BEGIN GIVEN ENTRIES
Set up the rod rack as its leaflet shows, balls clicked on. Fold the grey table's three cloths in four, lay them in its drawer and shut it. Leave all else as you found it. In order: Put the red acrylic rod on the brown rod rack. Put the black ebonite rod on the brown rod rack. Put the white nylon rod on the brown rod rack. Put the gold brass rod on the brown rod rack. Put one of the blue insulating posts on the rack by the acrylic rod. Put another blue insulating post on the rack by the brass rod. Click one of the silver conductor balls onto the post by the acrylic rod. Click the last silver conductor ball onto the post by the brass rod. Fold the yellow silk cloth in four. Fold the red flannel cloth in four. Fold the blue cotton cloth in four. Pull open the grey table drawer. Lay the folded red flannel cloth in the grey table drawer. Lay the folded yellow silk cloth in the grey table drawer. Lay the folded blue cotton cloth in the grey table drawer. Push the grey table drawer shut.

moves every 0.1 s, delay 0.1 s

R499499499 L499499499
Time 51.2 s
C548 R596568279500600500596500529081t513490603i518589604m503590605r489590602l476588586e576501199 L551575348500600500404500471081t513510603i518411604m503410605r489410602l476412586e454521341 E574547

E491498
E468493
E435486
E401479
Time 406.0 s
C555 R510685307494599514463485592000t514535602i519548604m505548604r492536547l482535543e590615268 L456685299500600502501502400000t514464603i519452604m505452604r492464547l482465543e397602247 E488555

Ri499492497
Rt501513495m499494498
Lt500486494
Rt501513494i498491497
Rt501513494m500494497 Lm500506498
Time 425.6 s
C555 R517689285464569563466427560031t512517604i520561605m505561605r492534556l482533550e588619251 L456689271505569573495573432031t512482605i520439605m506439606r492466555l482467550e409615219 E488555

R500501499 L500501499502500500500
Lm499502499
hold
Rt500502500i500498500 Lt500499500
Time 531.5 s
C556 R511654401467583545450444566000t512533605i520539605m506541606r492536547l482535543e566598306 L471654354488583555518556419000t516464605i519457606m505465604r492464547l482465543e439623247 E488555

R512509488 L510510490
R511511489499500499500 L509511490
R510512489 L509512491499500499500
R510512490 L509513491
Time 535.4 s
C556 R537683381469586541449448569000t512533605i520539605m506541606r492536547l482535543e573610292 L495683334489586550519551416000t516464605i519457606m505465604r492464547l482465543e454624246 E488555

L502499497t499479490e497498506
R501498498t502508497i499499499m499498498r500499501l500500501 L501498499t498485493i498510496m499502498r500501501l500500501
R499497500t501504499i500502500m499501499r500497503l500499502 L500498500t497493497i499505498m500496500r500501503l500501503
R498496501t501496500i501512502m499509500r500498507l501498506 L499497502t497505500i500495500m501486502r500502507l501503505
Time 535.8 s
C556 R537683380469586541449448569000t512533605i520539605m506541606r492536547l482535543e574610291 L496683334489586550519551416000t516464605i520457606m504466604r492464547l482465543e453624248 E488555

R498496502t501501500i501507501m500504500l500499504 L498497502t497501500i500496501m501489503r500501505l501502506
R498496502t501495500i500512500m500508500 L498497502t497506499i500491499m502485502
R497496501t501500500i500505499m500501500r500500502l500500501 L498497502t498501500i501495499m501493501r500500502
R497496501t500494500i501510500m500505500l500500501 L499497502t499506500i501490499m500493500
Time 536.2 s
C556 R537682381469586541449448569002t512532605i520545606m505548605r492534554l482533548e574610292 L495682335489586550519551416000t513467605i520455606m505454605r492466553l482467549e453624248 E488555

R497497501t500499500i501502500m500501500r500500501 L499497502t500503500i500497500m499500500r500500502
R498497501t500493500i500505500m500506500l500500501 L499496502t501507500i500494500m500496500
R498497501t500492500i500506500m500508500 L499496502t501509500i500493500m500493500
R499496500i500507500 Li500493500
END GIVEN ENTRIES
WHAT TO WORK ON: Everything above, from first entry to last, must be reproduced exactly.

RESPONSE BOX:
Set up the rod rack as its leaflet shows, balls clicked on. Fold the grey table's three cloths in four, lay them in its drawer and shut it. Leave all else as you found it. In order: Put the red acrylic rod on the brown rod rack. Put the black ebonite rod on the brown rod rack. Put the white nylon rod on the brown rod rack. Put the gold brass rod on the brown rod rack. Put one of the blue insulating posts on the rack by the acrylic rod. Put another blue insulating post on the rack by the brass rod. Click one of the silver conductor balls onto the post by the acrylic rod. Click the last silver conductor ball onto the post by the brass rod. Fold the yellow silk cloth in four. Fold the red flannel cloth in four. Fold the blue cotton cloth in four. Pull open the grey table drawer. Lay the folded red flannel cloth in the grey table drawer. Lay the folded yellow silk cloth in the grey table drawer. Lay the folded blue cotton cloth in the grey table drawer. Push the grey table drawer shut.

moves every 0.1 s, delay 0.1 s

R499499499 L499499499
Time 51.2 s
C548 R596568279500600500596500529081t513490603i518589604m503590605r489590602l476588586e576501199 L551575348500600500404500471081t513510603i518411604m503410605r489410602l476412586e454521341 E574547

E491498
E468493
E435486
E401479
Time 406.0 s
C555 R510685307494599514463485592000t514535602i519548604m505548604r492536547l482535543e590615268 L456685299500600502501502400000t514464603i519452604m505452604r492464547l482465543e397602247 E488555

Ri499492497
Rt501513495m499494498
Lt500486494
Rt501513494i498491497
Rt501513494m500494497 Lm500506498
Time 425.6 s
C555 R517689285464569563466427560031t512517604i520561605m505561605r492534556l482533550e588619251 L456689271505569573495573432031t512482605i520439605m506439606r492466555l482467550e409615219 E488555

R500501499 L500501499502500500500
Lm499502499
hold
Rt500502500i500498500 Lt500499500
Time 531.5 s
C556 R511654401467583545450444566000t512533605i520539605m506541606r492536547l482535543e566598306 L471654354488583555518556419000t516464605i519457606m505465604r492464547l482465543e439623247 E488555

R512509488 L510510490
R511511489499500499500 L509511490
R510512489 L509512491499500499500
R510512490 L509513491
Time 535.4 s
C556 R537683381469586541449448569000t512533605i520539605m506541606r492536547l482535543e573610292 L495683334489586550519551416000t516464605i519457606m505465604r492464547l482465543e454624246 E488555

L502499497t499479490e497498506
R501498498t502508497i499499499m499498498r500499501l500500501 L501498499t498485493i498510496m499502498r500501501l500500501
R499497500t501504499i500502500m499501499r500497503l500499502 L500498500t497493497i499505498m500496500r500501503l500501503
R498496501t501496500i501512502m499509500r500498507l501498506 L499497502t497505500i500495500m501486502r500502507l501503505
Time 535.8 s
C556 R537683380469586541449448569000t512533605i520539605m506541606r492536547l482535543e574610291 L496683334489586550519551416000t516464605i520457606m504466604r492464547l482465543e453624248 E488555

R498496502t501501500i501507501m500504500l500499504 L498497502t497501500i500496501m501489503r500501505l501502506
R498496502t501495500i500512500m500508500 L498497502t497506499i500491499m502485502
R497496501t501500500i500505499m500501500r500500502l500500501 L498497502t498501500i501495499m501493501r500500502
R497496501t500494500i501510500m500505500l500500501 L499497502t499506500i501490499m500493500
Time 536.2 s
C556 R537682381469586541449448569002t512532605i520545606m505548605r492534554l482533548e574610292 L495682335489586550519551416000t513467605i520455606m505454605r492466553l482467549e453624248 E488555

R497497501t500499500i501502500m500501500r500500501 L499497502t500503500i500497500m499500500r500500502
R498497501t500493500i500505500m500506500l500500501 L499496502t501507500i500494500m500496500
R498497501t500492500i500506500m500508500 L499496502t501509500i500493500m500493500
R499496500i500507500 Li500493500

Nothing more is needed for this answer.